In the Uptime Intelligence report Will power shortages drive an on-prem renaissance?, Uptime describes how the rise of AI and a shortage of power may, ultimately, lead to a rise in colocation costs and a shortage of space availability, encouraging a revival in on-site data center investment.
There are signs that CIOs and CFOs are now beginning to see the enterprise data center as a more competitive option than they did in the period from 2010 to 2020. Data from the 2025 Uptime Institute’s data center survey (see Figure 1) suggests that the attrition of enterprise data centers (in terms of share of workload) is real, but is both slow and slowing. The rate of attrition is certainly much lower than was envisaged a decade ago, when it was widely accepted that enterprise data centers had no future.
Figure 1 Share of enterprise IT workload is not predicted to decrease significantly
In 2025, enterprise operators estimated that about 45% of corporate workloads were on-premises, which was a significant attrition rate from five years earlier, when the data center proportion was 58%. What is notable, however, is that the rate did not fall from 2024 to 2025, as it had in previous years and, more importantly, it is not projected to decrease significantly by 2027 (down to 42%). In the past, operators have often forecast a faster transition to cloud and colocation than what ultimately occurred. This time, however, their collective forecasts indicate a slow rate of change, suggesting few data centers will be decommissioned.
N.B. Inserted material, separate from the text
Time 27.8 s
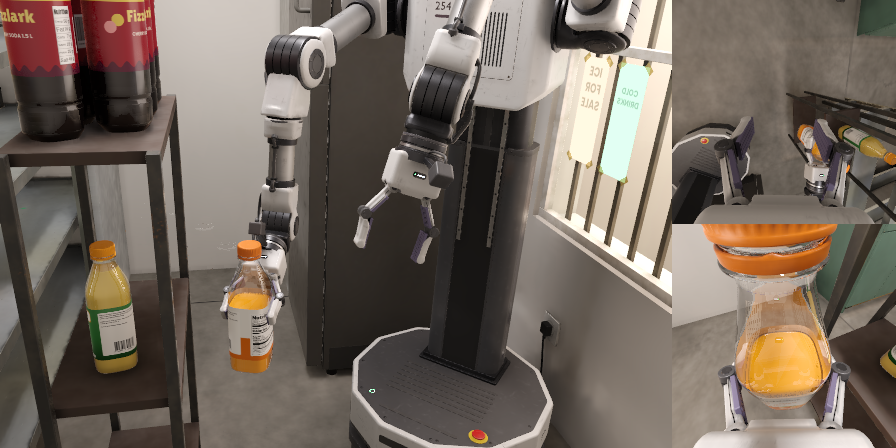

To be fair, these figures come with many caveats and should be viewed only as a very approximate trend indication. For example, if most AI activity, including training, is off-site then this would make it difficult to measure and hard to attribute accurately. Additionally, the sample is skewed only toward large organizations with at least one data center or data center capacity in a leased space or colocation site. This creates a strong bias. The sample size has also declined gradually, but this could be down to a range of factors.
However this data is interpreted, it points to a clear message: while the public cloud and large companies are, and will continue to be, dominant, the on premises and private cloud sector is also strong and here to stay. The wider context is that all IT workloads are expanding fast and, with power and colocation capacity likely to become constrained, on-premises data centers may prove to be critical. This is not a good time to be giving up capacity.